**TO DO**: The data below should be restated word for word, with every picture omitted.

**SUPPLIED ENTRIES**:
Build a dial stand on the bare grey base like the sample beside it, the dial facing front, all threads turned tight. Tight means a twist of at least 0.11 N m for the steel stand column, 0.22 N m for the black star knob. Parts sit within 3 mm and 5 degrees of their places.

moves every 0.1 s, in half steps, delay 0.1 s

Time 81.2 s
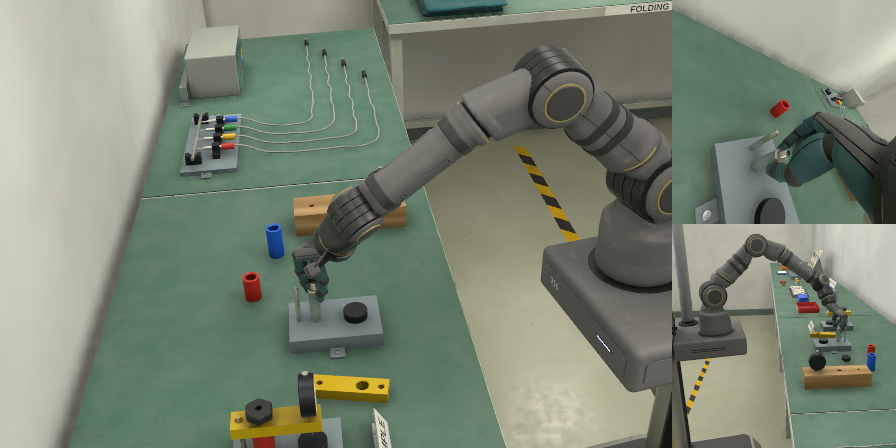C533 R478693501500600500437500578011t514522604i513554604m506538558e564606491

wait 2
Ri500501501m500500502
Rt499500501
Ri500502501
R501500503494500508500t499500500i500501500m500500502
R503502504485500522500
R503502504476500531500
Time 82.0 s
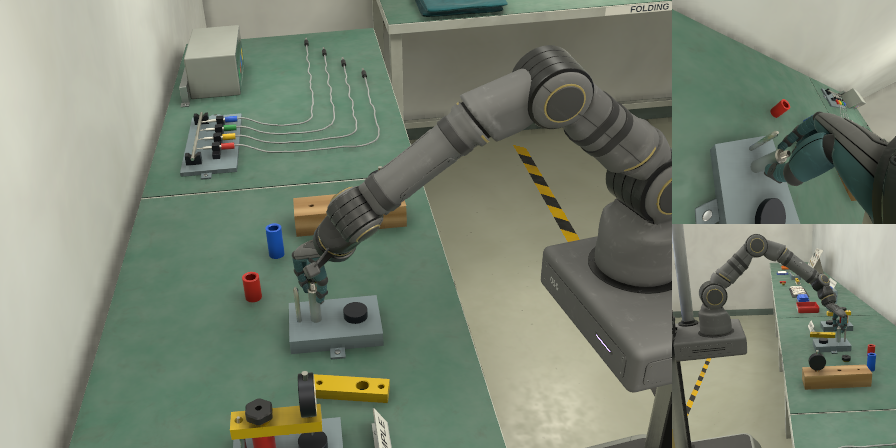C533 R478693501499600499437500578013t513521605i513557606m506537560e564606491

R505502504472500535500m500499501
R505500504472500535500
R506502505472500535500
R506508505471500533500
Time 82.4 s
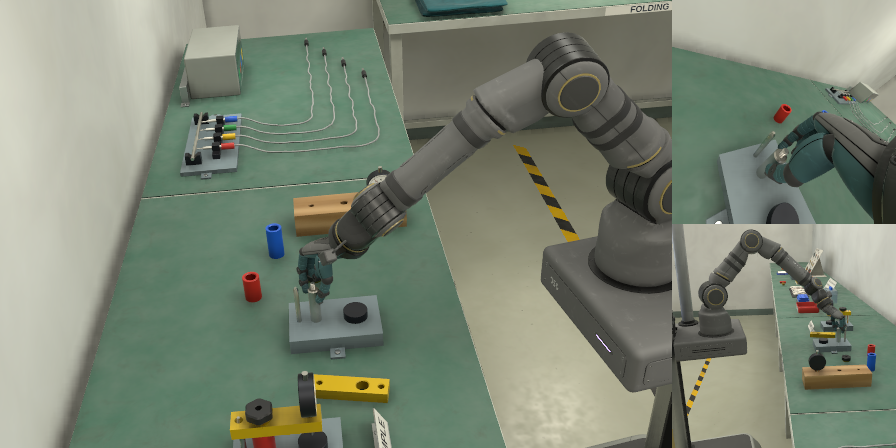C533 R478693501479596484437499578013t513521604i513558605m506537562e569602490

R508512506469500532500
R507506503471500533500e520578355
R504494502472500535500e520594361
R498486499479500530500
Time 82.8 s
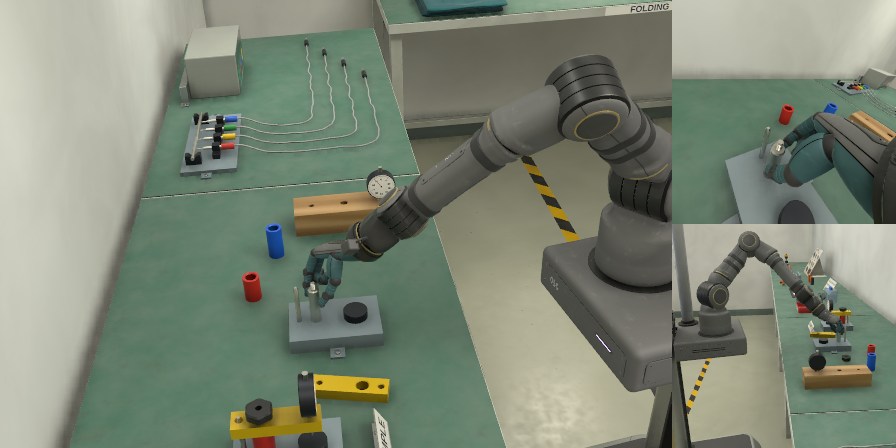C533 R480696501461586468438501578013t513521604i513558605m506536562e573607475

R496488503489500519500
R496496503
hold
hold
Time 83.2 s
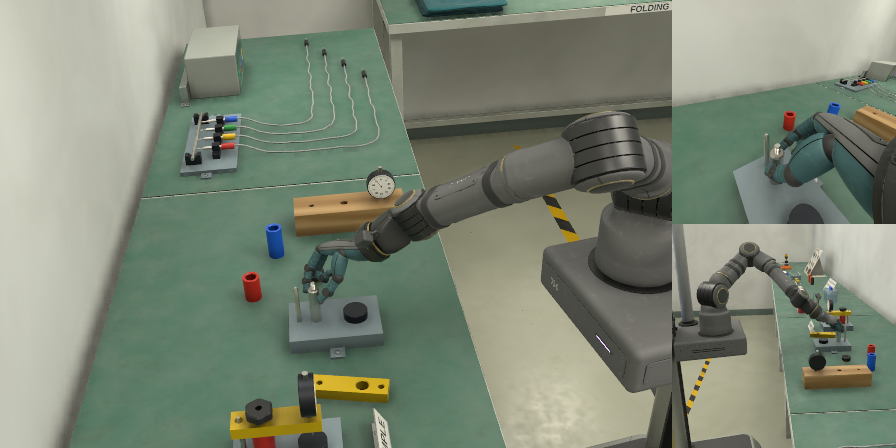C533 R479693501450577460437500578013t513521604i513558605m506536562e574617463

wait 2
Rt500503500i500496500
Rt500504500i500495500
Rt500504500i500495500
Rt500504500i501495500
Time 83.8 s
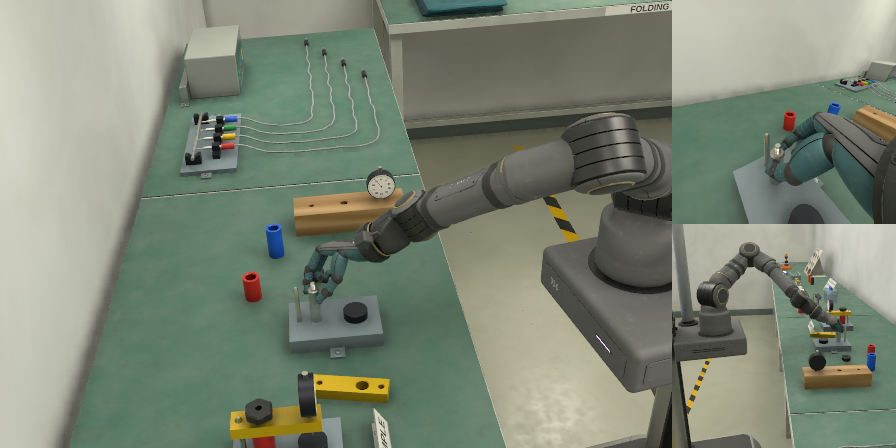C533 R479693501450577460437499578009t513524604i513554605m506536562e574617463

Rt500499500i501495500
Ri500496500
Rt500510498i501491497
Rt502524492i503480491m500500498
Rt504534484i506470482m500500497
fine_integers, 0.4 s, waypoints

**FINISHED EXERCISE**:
Build a dial stand on the bare grey base like the sample beside it, the dial facing front, all threads turned tight. Tight means a twist of at least 0.11 N m for the steel stand column, 0.22 N m for the black star knob. Parts sit within 3 mm and 5 degrees of their places.

moves every 0.1 s, in half steps, delay 0.1 s

Time 81.2 s
C533 R478693501500600500437500578011t514522604i513554604m506538558e564606491

wait 2
Ri500501501m500500502
Rt499500501
Ri500502501
R501500503494500508500t499500500i500501500m500500502
R503502504485500522500
R503502504476500531500
Time 82.0 s
C533 R478693501499600499437500578013t513521605i513557606m506537560e564606491

R505502504472500535500m500499501
R505500504472500535500
R506502505472500535500
R506508505471500533500
Time 82.4 s
C533 R478693501479596484437499578013t513521604i513558605m506537562e569602490

R508512506469500532500
R507506503471500533500e520578355
R504494502472500535500e520594361
R498486499479500530500
Time 82.8 s
C533 R480696501461586468438501578013t513521604i513558605m506536562e573607475

R496488503489500519500
R496496503
hold
hold
Time 83.2 s
C533 R479693501450577460437500578013t513521604i513558605m506536562e574617463

wait 2
Rt500503500i500496500
Rt500504500i500495500
Rt500504500i500495500
Rt500504500i501495500
Time 83.8 s
C533 R479693501450577460437499578009t513524604i513554605m506536562e574617463

Rt500499500i501495500
Ri500496500
Rt500510498i501491497
Rt502524492i503480491m500500498
Rt504534484i506470482m500500497
fine_integers, 0.4 s, waypoints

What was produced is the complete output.